Elle bluffait. Que ce soit vingt ou dix, elle n'avait pas l'intention de payer.
-Non. Mes exigences ne sont pas à discuter.
-Très bien. Alors vous pouvez aller vous faire f***** !
-Bien, c'était votre dernière chance. Vous le regretterez.
Cynthia raccrocha. La colère l'envahissait. Sans le savoir, cet interlocuteur venait de jeter de l'huile sur le feu. Il venait de mettre en marche un mécanisme que personne ne pourrait plus arrêter.
Les conséquences de ce chantage seraient plus graves que personne n'aurait jamais pu imaginer.
Le surlendemain, une foule en colère accompagnée de plusieurs agents de police approchait du manoir. Cynthia comprit que le corbeau avait mis ses menaces à exécution. Elle avait réagi comme le rêve l'avait prévu, elle se retrouvait bouleversée, désarmée mais pas encore enchaînée.
Cynthia réagit en déployant sa milice privée composée de deux Archéodong et d'une cinquantaine de Machopeurs, couverts par cinq Drattak et cinq Démolosse. Vu l'entretien qu'elle coûtait, cette force de défense allait protéger efficacement son manoir tandis qu'elle fuirait vers l'ouest.
Elle entendit les policiers lui ordonner de se rendre mais elle avait bien vu que la foule d'imbéciles la lyncherait sans que les forces de l'ordre ne fassent quoi que ce soit pour la défendre. Alors que les rustres hurlaient devant le portail, Cynthia s'échappa discrètement en escaladant le mur d'enceinte.
Elle fut rapidement repérée et poursuivie alors qu'elle courrait vers le Mont Couronné. Elle se demandait en quoi sa vie privée les regardait, mais elle devina que comme elle était célibataire, cela avait pu outrer certains religieux imbéciles, obtus et bornés par leurs superstitions dégénérées.

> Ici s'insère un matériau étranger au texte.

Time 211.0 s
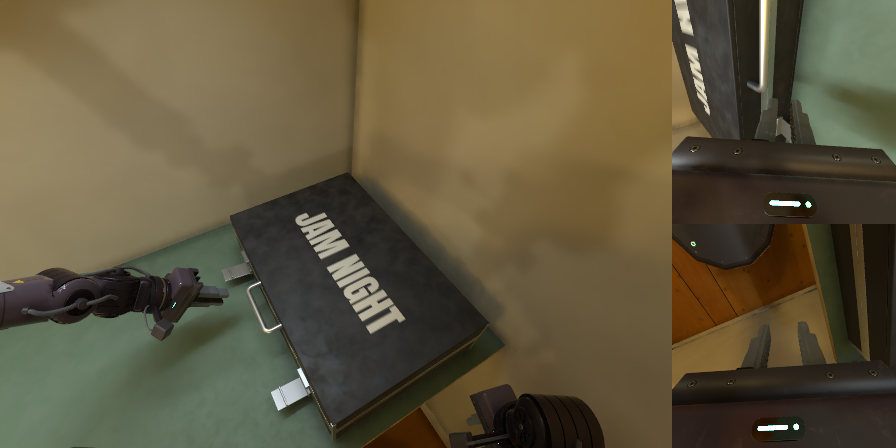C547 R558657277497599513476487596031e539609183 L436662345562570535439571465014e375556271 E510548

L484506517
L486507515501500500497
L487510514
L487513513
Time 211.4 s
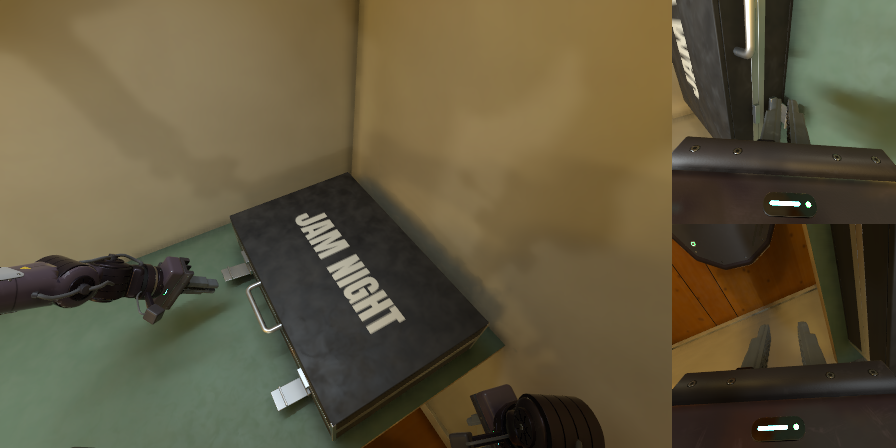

Elle haïssait toutes les religions car ce n'était qu'un moyen de contrôle des masses humaines dégénérées et abruties par ces lobotomies. La constatation que 90% de ses semblables étaient des veaux débiles et patauds l'écœura, la confortant dans sa volonté de ne plus appartenir à cette espèce.
Cynthia se mit à fuir en escaladant les flancs de la montagne au lieu de passer par les grottes. Son instinct lui sauva la vie puisque ses poursuivants passaient par les grottes ou des renforts s'étaient massés pour la prendre au piège. Pendant que beaucoup se perdaient au passage, elle atteignit un sentier enneigé.
Elle avançait sur des corniches étroites et glacées. La neige tombait en un blizzard de plus en plus violent. Le gel mordait son visage et ses lèvres gercées mettaient ses nerfs à rude épreuve. Tremblante de froid et risquant l'hypothermie, elle savait qu'elle n'avait pas le choix, qu'elle ne pouvait qu'avancer pour sauver sa vie. Le chemin semblait infini, la tempête effaçant ses traces et masquant la visibilité, elle ne voyait pas le bout et s'imagina errer à jamais dans cet enfer blanc.
Finalement, elle arriva au pied d'une falaise de glace et grimpa. Ses doigts étaient gelés et brûlaient. Elle ne pouvait pas abandonner car toute chute lui serait fatale. Après de rudes efforts, elle arriva au sommet tant convoité, atteignant à nouveau les Colonnes Lances. Etrangement, le vent était beaucoup moins glacé et moins violent. Elle se servit de Carchacrok pour bloquer la grotte de sortie. Elle s'adossa à un pilier et souffla un petit moment avant de se frictionner les bras gelés. C'est à ce moment que Spiritomb sortit de sa ball.
-Cynthia.
La dresseuse s'étonna. Cette voix n'était pas celle du serviteur, mais celle de son maître. En regardant la bouche du pokémon interdit, elle aperçut la silhouette du légendaire Giratina.
-Pourquoi as-tu fui ? Pourquoi ne pas faire face ?
-Je ne peux pas dialoguer avec ces gens et je ne veux pas les tuer pour autant. S'ils me poursuivent, c'est à cause de cela. Sois sincère, est-ce que je suis un monstre ?
Elle regarda les preuves de ses actes. Elle jeta un œil à la photographie ou elle était délicatement allongée dans son lit, le visage collé à la fourrure soyeuse du pokémon aura. Il avait une de ses mains caressant les cheveux d'or et l'autre couvrant son sein. Si Cynthia n'avait pas été totalement dénudée, on aurait pu voir dans ces images un être protecteur rassurant une enfant triste, angoissée et en mal d'affection, ce qu'au fond elle était. Hésitante, elle tendit les photos à Spiritomb avant de pleurer.